Combining these different themes, from apocalypse to office-based and coming-of-age novels, stems from a playfulness she can have when writing. “When you’re just having fun, playing around and experimenting, the stakes are low,” Ma said.

That strategy of mixing varying themes made Ma stand out, Carruth said. “Her ability to mix the real with the surreal was unusual. … She has a very cinematic eye in her writing.”

Ma is set to return as a creative writing professor at her alma mater in January, where she has taught in the past. She said she hasn’t made a plan for the fellowship money but will use it to facilitate her work in some way.
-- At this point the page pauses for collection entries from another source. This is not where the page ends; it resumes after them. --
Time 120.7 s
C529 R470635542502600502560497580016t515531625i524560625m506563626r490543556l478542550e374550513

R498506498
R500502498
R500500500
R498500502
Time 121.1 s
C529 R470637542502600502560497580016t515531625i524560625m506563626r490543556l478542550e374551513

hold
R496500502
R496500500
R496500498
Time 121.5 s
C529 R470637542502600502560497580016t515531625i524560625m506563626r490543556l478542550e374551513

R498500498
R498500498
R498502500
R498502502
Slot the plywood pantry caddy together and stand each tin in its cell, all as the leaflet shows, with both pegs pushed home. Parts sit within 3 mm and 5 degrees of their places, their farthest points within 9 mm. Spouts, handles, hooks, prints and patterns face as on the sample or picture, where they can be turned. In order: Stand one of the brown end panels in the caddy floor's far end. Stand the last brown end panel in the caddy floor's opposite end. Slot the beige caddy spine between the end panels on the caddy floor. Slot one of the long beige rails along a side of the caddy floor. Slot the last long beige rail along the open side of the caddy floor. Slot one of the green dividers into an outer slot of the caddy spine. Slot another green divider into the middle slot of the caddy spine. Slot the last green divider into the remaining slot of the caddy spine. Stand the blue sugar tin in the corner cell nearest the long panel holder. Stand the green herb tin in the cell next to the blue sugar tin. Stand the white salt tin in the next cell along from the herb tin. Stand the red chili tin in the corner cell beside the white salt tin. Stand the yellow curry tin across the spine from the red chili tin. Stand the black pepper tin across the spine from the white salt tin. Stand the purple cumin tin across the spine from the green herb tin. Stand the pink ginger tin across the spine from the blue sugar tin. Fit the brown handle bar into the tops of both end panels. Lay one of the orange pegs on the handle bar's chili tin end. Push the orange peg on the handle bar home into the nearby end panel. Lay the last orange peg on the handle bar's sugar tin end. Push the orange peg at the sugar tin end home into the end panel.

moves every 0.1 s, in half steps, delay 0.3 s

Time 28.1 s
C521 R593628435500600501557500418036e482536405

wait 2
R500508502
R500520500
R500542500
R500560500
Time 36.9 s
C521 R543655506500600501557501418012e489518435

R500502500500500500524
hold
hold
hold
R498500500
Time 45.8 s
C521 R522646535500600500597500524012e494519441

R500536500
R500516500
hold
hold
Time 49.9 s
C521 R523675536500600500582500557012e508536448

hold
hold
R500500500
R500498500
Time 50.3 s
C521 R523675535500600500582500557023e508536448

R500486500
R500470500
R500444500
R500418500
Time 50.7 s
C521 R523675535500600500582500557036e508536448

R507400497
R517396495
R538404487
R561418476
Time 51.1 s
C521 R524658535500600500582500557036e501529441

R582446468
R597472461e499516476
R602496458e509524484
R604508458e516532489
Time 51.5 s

Visual artist Ebony G. Patterson

Born in Kingston, Jamaica, Patterson has split her time between her birthplace and Chicago since 2019. The 43-year-old’s work centers on identity, exploring class, beauty, race and more.

Her interest in those themes developed early in her life at the same when she was learning to draw, she said. She wondered about identity as she saw the differences between time spent with her grandmother in rural Jamaica contrasted with her upbringing in the city, and through a youth group where she worked on social projects in working-class communities.

“I like to think it was a sense of awareness,” she said, “this kind of social engagement.”

While she focuses on these themes, she isn’t looking for answers to them. “My work begins with questions that only garner further questions, and those questions become more questions,” Patterson said.

Patterson tries to force the audience to reengage with their first language: not one that is spoken, but rather what can be understood through sight.

To do this, Patterson mixes different materials. That can include photography, painting, fabrics, textiles or anything in between.

In her 2019 piece that memorialized Black children lost to violence “…when they grow up…,” she used kid’s toys and images of children interacting with each other to evoke the audience’s memories of childhood.

“It reminds us to connect with what’s beautiful and magical and yet very grounded in humanity and connection with place and community,” Carruth said of Patterson’s work. “That’s easy to forget sometimes.”

Patterson said while she has no specific plans for the fellowship money yet, she knows it gives her flexibility.

“What this means is time,” she said. “Time and space to think, and also time and space to do nothing because doing nothing is doing something.”